A model is presented which solves simultaneously for leaf-scale stomatal conductance, CO₂ assimilation and the energy balance as a function of leaf position within canopies of well-watered vegetation. Fluxes and conductances were calculated separately for sunlit and shaded leaves. A linear dependence of photosynthetic capacity on leaf nitrogen content was assumed, while leaf nitrogen content and light intensity were assumed to decrease exponentially within canopies. Separate extinction coefficients were used for diffuse and direct beam radiation. An efficient Gaussian integration technique was used to compute fluxes and mean conductances for the canopy. The multilayer model synthesizes current knowledge of radiation penetration, leaf physiology and the physics of evaporation and provides insights into the response of whole canopies to multiple, interacting factors. The model was also used to explore sources of variation in the slopes of two simple parametric models (nitrogen- and light-use efficiency), and to set bounds on the magnitudes of the parameters. For canopies low in total N, daily assimilation rates are ～10% lower when leaf N is distributed uniformly than when the same total N is distributed according to the exponentially decreasing profile of absorbed radiation. However, gains are negligible for plants with high N concentrations. Canopy conductance, G_c should be calculated as G_c=Aσ(f_slg_sl+f_shg_sh), where Δ is leaf area index, f_si and f_sh are the fractions of sunlit and shaded leaves at each level, and g_si and g_sh are the corresponding stomatal conductances. Simple addition of conductances without this weighting causes errors in transpiration calculated using the ‘big-leaf’ version of the Penman-Monteith equation.
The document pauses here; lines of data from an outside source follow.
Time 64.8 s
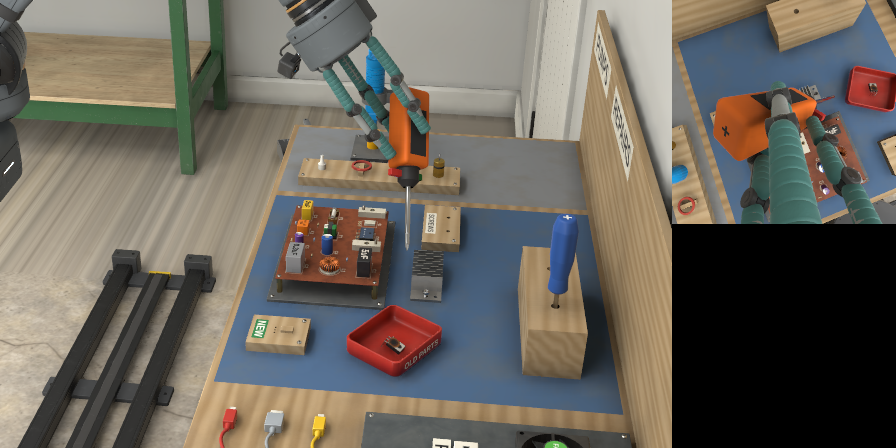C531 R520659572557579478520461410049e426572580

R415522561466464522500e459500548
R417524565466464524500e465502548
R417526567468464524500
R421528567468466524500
Partitioning of available energy between sensible and latent heat is very responsive to the parameter describing the sensitivity of stomata to the atmospheric humidity deficit. This parameter also affects canopy conductance, but has a relatively small impact on canopy assimilation. Simple parametric models are useful for extrapolating understanding from small to large scales, but the complexity of real ecosystems is thus subsumed in unexplained variations in parameter values. Simulations with the multilayer model show that both nitrogen- and radiation-use efficiencies depend on plant nutritional status and the diffuse component of incident radiation, causing a 2- to 3-fold variation in these efficiencies.